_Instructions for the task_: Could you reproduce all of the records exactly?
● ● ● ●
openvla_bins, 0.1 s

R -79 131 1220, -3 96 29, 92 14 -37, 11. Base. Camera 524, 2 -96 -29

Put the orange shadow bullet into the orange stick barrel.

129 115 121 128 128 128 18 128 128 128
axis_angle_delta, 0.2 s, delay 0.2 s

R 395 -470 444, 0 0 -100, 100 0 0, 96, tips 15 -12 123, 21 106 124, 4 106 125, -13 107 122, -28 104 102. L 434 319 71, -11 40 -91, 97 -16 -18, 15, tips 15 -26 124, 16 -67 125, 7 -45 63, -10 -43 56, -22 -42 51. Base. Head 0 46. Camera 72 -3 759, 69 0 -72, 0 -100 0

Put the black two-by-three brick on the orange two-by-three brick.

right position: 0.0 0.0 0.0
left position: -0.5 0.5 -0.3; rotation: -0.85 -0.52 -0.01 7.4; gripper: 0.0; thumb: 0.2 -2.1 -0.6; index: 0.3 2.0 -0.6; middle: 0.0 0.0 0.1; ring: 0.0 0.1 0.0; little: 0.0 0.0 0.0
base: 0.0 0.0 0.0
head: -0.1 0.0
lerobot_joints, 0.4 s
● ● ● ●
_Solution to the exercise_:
openvla_bins, 0.1 s

R -79 131 1220, -3 96 29, 92 14 -37, 11. Base. Camera 524, 2 -96 -29

Put the orange shadow bullet into the orange stick barrel.

129 115 121 128 128 128 18 128 128 128
axis_angle_delta, 0.2 s, delay 0.2 s

R 395 -470 444, 0 0 -100, 100 0 0, 96, tips 15 -12 123, 21 106 124, 4 106 125, -13 107 122, -28 104 102. L 434 319 71, -11 40 -91, 97 -16 -18, 15, tips 15 -26 124, 16 -67 125, 7 -45 63, -10 -43 56, -22 -42 51. Base. Head 0 46. Camera 72 -3 759, 69 0 -72, 0 -100 0

Put the black two-by-three brick on the orange two-by-three brick.

right position: 0.0 0.0 0.0
left position: -0.5 0.5 -0.3; rotation: -0.85 -0.52 -0.01 7.4; gripper: 0.0; thumb: 0.2 -2.1 -0.6; index: 0.3 2.0 -0.6; middle: 0.0 0.0 0.1; ring: 0.0 0.1 0.0; little: 0.0 0.0 0.0
base: 0.0 0.0 0.0
head: -0.1 0.0
lerobot_joints, 0.4 s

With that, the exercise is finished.